#### Book 5: Chapter 21

## References

- ↑ As the sun never remains at a fixed position according to the ancients and is constantly changing its course, turning more and more either towards the north or towards the south, days and nights are of equal duration, strictly speaking, only on two days in a year, viz., on the vernal and autumnal equinoxes. But the disparity in their length is very negligible during these two parts of the year, covering a total period of nearly two months, as it never exceeds 24 minutes. It is therefore that days and nights are spoken of as equal in length during this period. Similarly the length of days gradually increases and the length of nights is proportionately reduced only when the sun traverses the signs of Vrsabha and Mithuna; while during the other three months, viz., when the sun traverses the signs of Karkata, Simha and Kenya, the order is reversed, that is to say, the length of nights gradually increases and that of days diminishes. Days, however, nonetheless continue to be longer than nights till the sun takes to the southward course--- vide passage above. It is in this light that the statement in the latter part of passage above should be interpreted. And the statement made in passage above should also be construed likewise. Even so the monthly rate of fall in the duration of nights during the five months of the sun's northward course and in the length of days during the corresponding months of its southward course is not uniform every month; sometimes it exceeds 24 minutes, while at other times it is less than 24 minutes. 24 minutes should, therefore, be taken to be the average rate.
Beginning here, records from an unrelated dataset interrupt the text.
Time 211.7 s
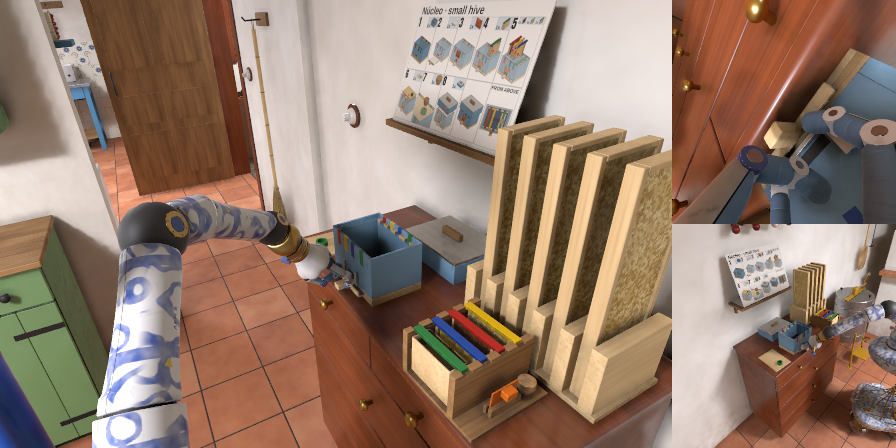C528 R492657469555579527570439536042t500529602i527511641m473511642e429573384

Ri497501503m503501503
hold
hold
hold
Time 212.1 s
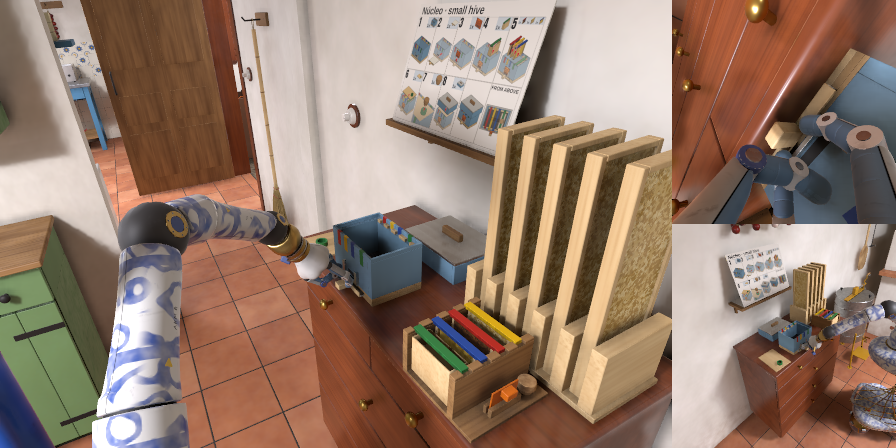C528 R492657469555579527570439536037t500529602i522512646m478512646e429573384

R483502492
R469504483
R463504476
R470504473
- ↑ By adding together half the diameter (fifty thousand Yojanas) of Jambudwipas-which lies at the centre of the lotus-like terrestrial globe----and the width of the five other circular Dwipas surrounding it, each of which is twice as large as the one preceding it, as well as of the six belts of oceans encircling the six Dwipas, each of which is equal in extent to the Dwipa enclosed by it, and joining to the total width of these six Dwipas and the same number of oceans surrounding them half the width of the seventh and largest Dwipa (Puskaradwipa) at the centre of which the mountain-belt called Manasottara is placed. the figure of one crore, fifty-seven lakh and fifty thousand Yojanas is arrived. This represents the radius of the circle described by the revolution of the sun's chariot on the top of the Manasottara mountain with Mount Meru, standing at the core of Jambudwipa, as its centre. The double of this number or 3 crore and fifteen lakh Yojanas represents the extent of its diameter. According to the established rules of geometry the extent of the circumference of a circle is 3 1/7 times as much as its diameter. Multiplying the length of the diameter as calculated above by 3 1/7 the figure comes to nine crore and ninety lakh Yojanas. This, however, does not tally with the figure cited in the text, which is 39,00,000 less. A learned commentator, however, points out that, really speaking, the distance from the centre of Mount Meru to the orb of the sun itself should be reckoned as +he radius of the circle and this has been ascertained from other authoritative sources to be in the neighbourhood of one crore and fifty-one lakh Yojanas only. Thus calculated, the diameter of the circle works out at the figure of three crore and two lakh Yojanas approximately. And by multiplying this figure by 3 1/7 the result arrived at exactly corresponds to the figure quoted in the text.